Elsie Midgett, 94, a Trenton native now living in Riverview, who served in World War II, was the first Marine in her family.
By SUE SUCHYTA
Sunday Times Newspapers
RIVERVIEW – Elsie Midget, 94, of Riverview, a World War II veteran, who served from 1944 to 1946, was also the first member of her family to serve in the Marine Corps.
“I had a good time,” she said with a laugh.
Midget left Trenton, where she was raised, and did her basic training in New River, N.C., then she was was sent to Quantico, Va., where she served in the women’s reserve stateside as a butcher.
Midget said she was 20 years old when she enlisted, so her parents had to sign a notarized document to allow her to join the military.
“My three brothers were in the service, in the Navy, and I just wanted to be a Marine because there had never been any Marines in the family,” she said. “They all made it home, thank God.”
She had two sisters who remained civilians.
“I have a younger sister that is still living,” she said. “She’s 90 years old.”
She said she would like to live to be a 100 if she still has her faculties, otherwise she said she “wouldn’t know the difference.”
She was living in Trenton, and said she had never been very far from home before.
“It was funny – I used to go around singing, ‘I’m leaving on that New River train,’ and here I go to New River, North Carolina,” she said with a chuckle. “I made a lot of memories, and I still wonder whether any of the others are still living or not, but I’ll never know because I don’t see them.”
Midgett said she is not sure if being a Marine changed her life. She said her offspring – two sons, a daughter, six grandchildren, and two great-grandchildren – have never asked her about her time in the Marines. She said one of her grandsons served in the military, and was in Afghanistan.
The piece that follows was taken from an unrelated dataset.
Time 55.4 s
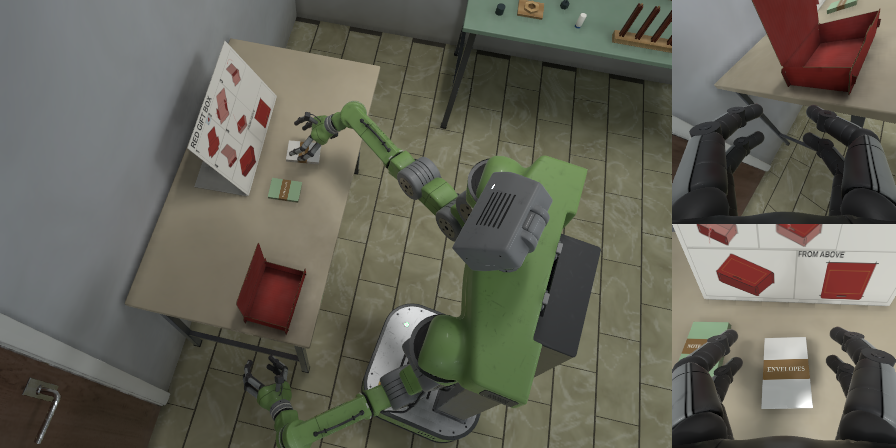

She may have joined up because her brothers were all gone, but she said she was proud to be a Marine, and she has a music box Marine statue that plays the “Marine Hymn.”
Her other musical figure is less serious, though. It plays “Grandma Got Run Over by a Reindeer,” which she finds funny.
She said she’s not sure of the reasons she entered the service.
“Everybody was gone,” she said. “All the men and that, and I thought, well, I am going to enlist, too.”